Systematic Review: Quantitative Susceptibility Mapping (QSM) of Brain Iron Profile in Neurodegenerative Diseases

Iron has been increasingly implicated in the pathology of neurodegenerative diseases. In the past decade, development of the new magnetic resonance imaging technique, quantitative susceptibility mapping (QSM), has enabled for the more comprehensive investigation of iron distribution in the brain. The aim of this systematic review was to provide a synthesis of the findings from existing QSM studies in neurodegenerative diseases. We identified 80 records by searching MEDLINE, Embase, Scopus, and PsycInfo databases. The disorders investigated in these studies included Alzheimer's disease, Parkinson's disease, amyotrophic lateral sclerosis, Wilson's disease, Huntington's disease, Friedreich's ataxia, spinocerebellar ataxia, Fabry disease, myotonic dystrophy, pantothenate-kinase-associated neurodegeneration, and mitochondrial membrane protein-associated neurodegeneration. As a general pattern, QSM revealed increased magnetic susceptibility (suggestive of increased iron content) in the brain regions associated with the pathology of each disorder, such as the amygdala and caudate nucleus in Alzheimer's disease, the substantia nigra in Parkinson's disease, motor cortex in amyotrophic lateral sclerosis, basal ganglia in Huntington's disease, and cerebellar dentate nucleus in Friedreich's ataxia.
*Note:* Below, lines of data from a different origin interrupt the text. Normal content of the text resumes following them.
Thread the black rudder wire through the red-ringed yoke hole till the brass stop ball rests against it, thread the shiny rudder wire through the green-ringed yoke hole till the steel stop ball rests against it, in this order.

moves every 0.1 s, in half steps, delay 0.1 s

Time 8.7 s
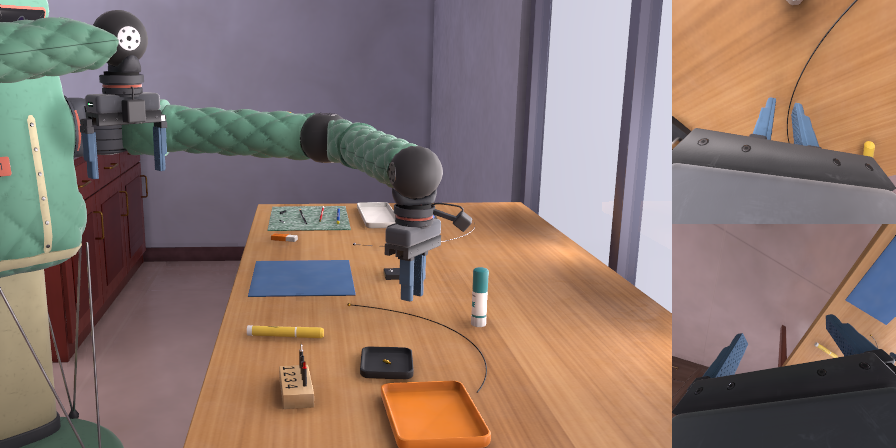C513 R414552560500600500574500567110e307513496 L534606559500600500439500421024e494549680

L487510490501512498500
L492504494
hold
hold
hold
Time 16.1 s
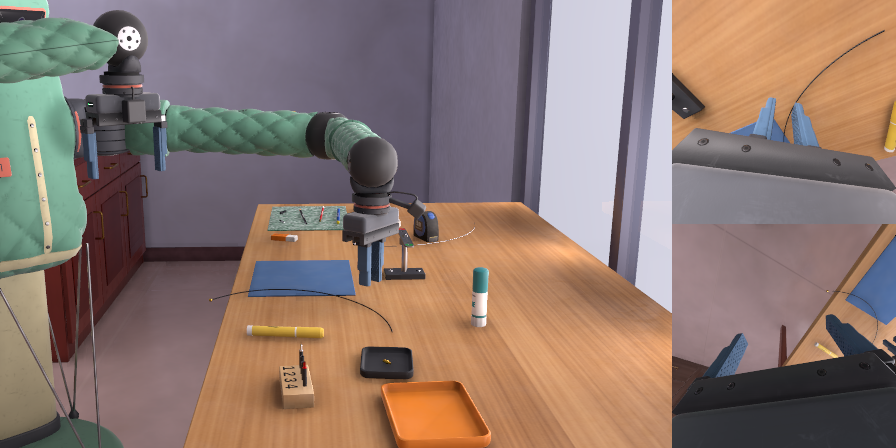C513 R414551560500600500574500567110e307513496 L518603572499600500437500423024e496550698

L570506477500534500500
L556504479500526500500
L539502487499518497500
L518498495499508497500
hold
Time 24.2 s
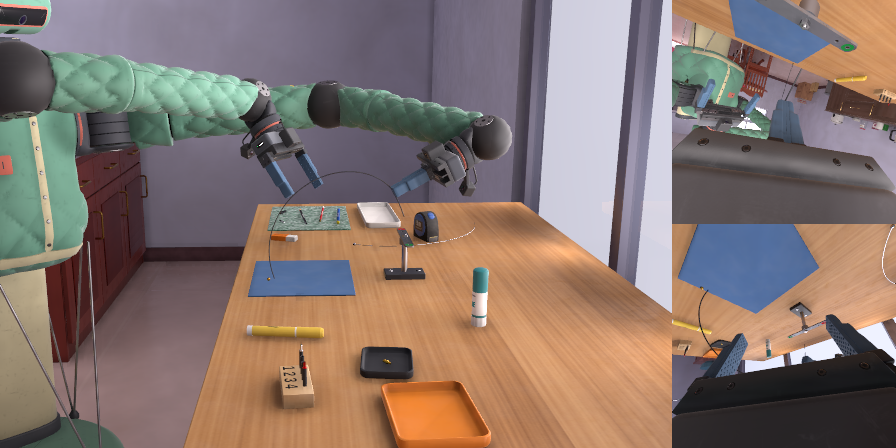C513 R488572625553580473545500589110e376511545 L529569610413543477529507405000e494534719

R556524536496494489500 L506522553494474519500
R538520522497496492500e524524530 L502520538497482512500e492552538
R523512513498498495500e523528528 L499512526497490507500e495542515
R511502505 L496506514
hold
Furthermore, the increased magnetic susceptibility correlated with disease duration and severity of clinical features in some disorders. Although the number of studies is still limited in most of the neurodegenerative diseases, the existing evidence suggests that QSM can be a promising tool in the investigation of neurodegeneration.

Automated summary

Iron has been increasingly implicated in the pathology of neurodegenerative diseases. The development of QSM technique allows for more comprehensive investigation of iron distribution in the brain. Existing studies have shown increased magnetic susceptibility in brain regions associated with different neurodegenerative disorders, indicating potential for QSM as a promising tool in investigating neurodegeneration.